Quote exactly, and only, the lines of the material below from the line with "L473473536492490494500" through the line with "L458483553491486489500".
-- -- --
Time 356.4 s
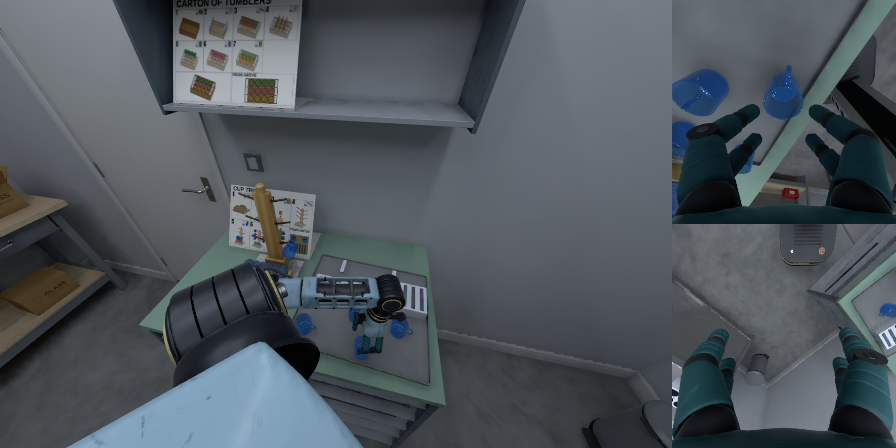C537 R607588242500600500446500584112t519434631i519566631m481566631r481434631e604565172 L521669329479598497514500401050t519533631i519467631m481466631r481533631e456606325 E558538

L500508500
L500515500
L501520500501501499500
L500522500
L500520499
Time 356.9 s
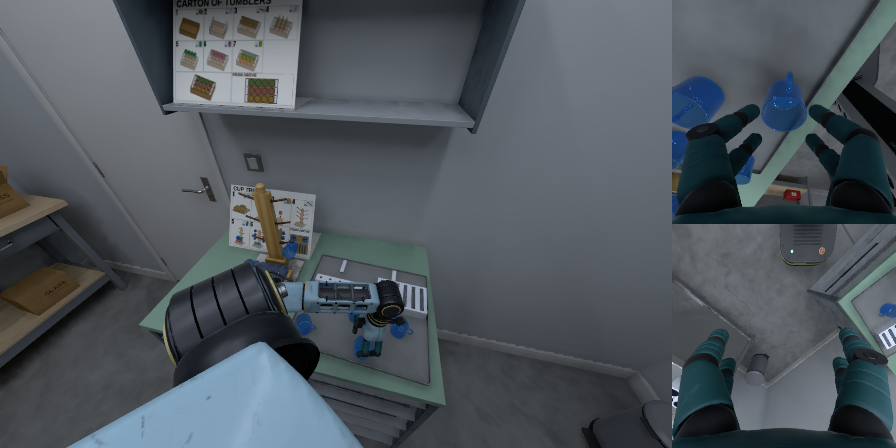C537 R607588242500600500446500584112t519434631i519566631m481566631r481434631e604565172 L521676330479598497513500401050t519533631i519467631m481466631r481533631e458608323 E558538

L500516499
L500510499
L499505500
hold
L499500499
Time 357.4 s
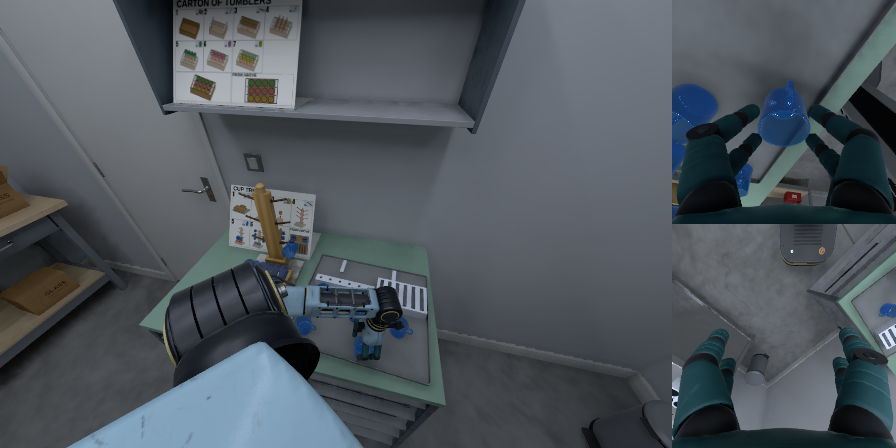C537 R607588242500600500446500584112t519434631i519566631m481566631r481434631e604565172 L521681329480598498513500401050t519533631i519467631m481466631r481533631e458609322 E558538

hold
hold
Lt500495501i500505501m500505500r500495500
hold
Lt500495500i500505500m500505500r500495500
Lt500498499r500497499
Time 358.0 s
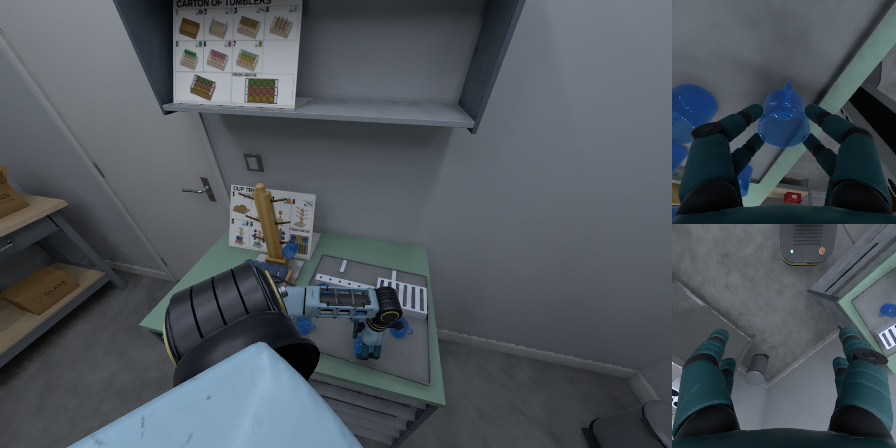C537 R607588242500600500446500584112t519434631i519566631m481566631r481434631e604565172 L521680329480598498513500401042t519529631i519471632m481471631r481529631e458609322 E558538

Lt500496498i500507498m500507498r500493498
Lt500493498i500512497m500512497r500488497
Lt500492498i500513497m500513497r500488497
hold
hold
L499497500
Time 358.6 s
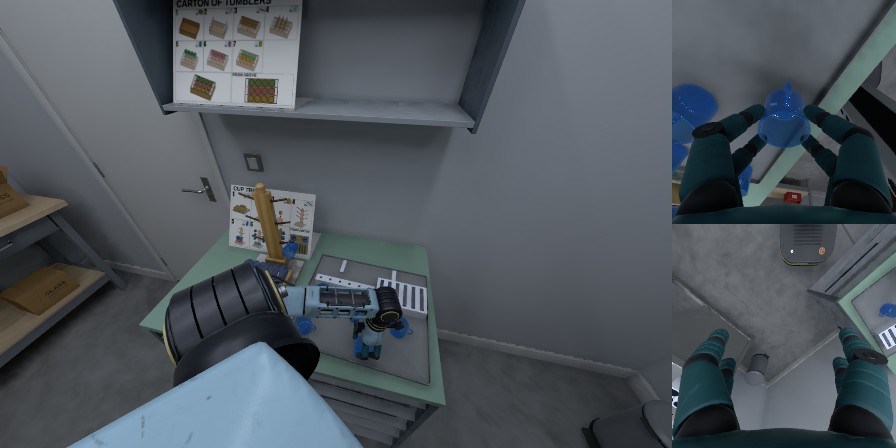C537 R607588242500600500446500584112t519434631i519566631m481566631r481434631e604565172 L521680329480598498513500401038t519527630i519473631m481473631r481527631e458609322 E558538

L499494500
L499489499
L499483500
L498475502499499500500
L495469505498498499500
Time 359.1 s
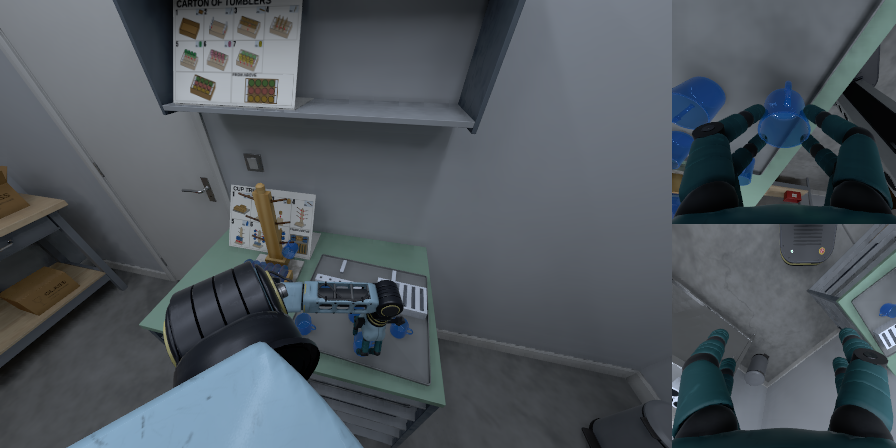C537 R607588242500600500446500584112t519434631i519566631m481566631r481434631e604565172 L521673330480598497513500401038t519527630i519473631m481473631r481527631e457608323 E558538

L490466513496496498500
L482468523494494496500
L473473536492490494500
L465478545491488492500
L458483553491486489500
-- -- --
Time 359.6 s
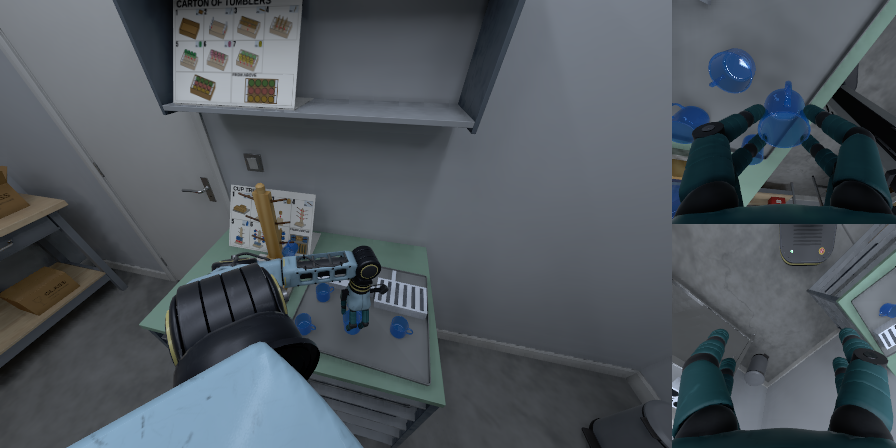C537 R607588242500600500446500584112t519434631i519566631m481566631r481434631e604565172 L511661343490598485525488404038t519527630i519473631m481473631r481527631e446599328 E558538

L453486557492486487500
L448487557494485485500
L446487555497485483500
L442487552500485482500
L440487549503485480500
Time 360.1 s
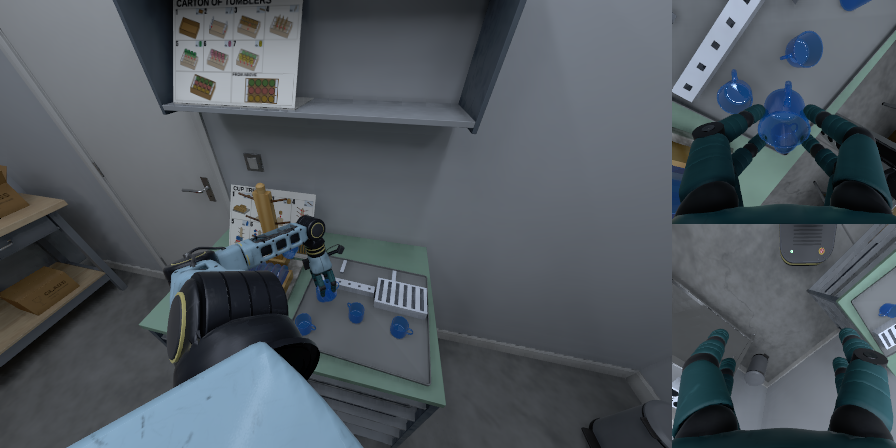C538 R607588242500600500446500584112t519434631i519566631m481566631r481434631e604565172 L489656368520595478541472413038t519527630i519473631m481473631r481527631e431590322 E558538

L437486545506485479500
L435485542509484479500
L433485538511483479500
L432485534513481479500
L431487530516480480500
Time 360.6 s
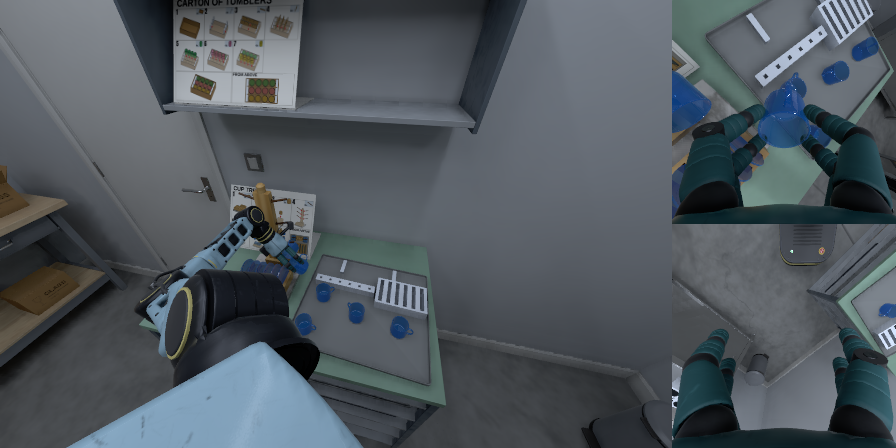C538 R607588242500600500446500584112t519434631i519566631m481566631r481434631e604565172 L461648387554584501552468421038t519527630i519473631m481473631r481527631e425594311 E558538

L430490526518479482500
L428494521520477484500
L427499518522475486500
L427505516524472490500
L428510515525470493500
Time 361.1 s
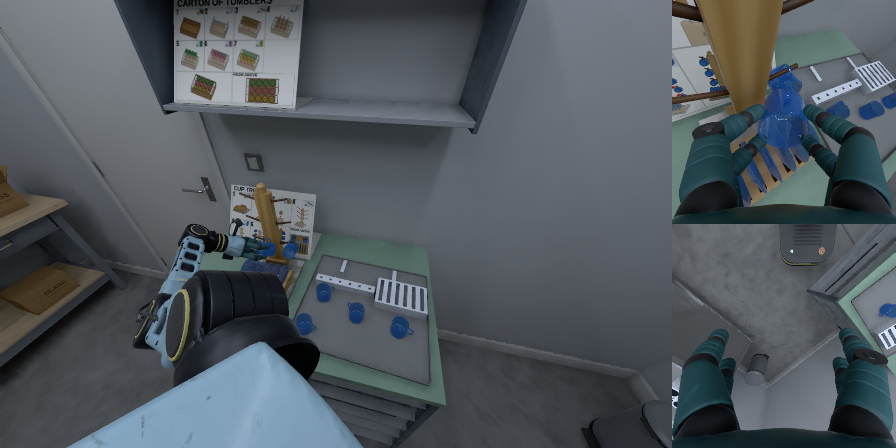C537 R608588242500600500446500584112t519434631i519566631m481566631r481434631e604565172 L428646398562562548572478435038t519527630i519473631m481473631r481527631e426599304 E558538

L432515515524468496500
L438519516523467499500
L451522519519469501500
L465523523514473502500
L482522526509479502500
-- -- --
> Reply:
L473473536492490494500
L465478545491488492500
L458483553491486489500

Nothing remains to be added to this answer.